To those chapters, I have added in this collection, some estimates of
American life in Europe, and some European estimates of American
life; with my ultimate experiences in the War after my return to my
own country. I cannot hope that they will be received with the same

favor, either here or abroad, as that which greeted their original
publication. But no man ought to let the first four years of his majority
slip away unrecorded. I would rather publish a tolerable book now than
a possibly good one hereafter.

CAMPAIGNS OF A NON-COMBATANT,
AND HIS
Romaunt abroad during the War.
CHAPTER 1.
MY IMPRESSMENT.
"Here is a piece of James Franklin's printing press, Mr. Townsend,"

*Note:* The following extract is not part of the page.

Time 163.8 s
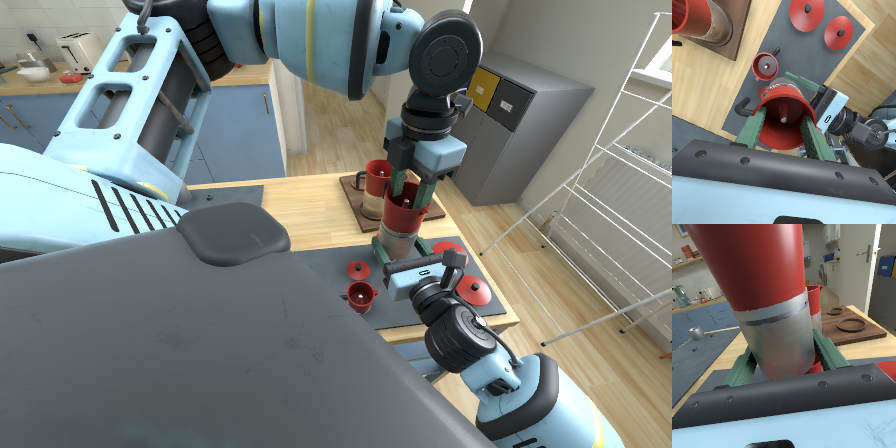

said Mr. Pratt to me, at Newport the other day,--"Ben. Franklin wrote
for the paper, and set type upon it. The press was imported from
England in 1730, or thereabouts."
He produced a piece of wood, a foot in length, and then laid it away in
its drawer very sacredly.
"I should like to write to that press, Mr. Pratt," I said,--"there would be
no necessity in such a case of getting off six columns for to-night's
mail."
"Well!" said Mr. Pratt, philosophically, "I have a theory that a man
grows up to machinery. As your day so shall your strength be. I believe
you have telegraphed up to a House instrument, haven't you?"
"Mr. Pratt," cried I, with some indignation, "your memory is too good.
This is Newport, and I have come down to see the surf. Pray, do not
remind me of hot hours in a newspaper office, the click of a Morse
dispatch, and work far into the midnight!"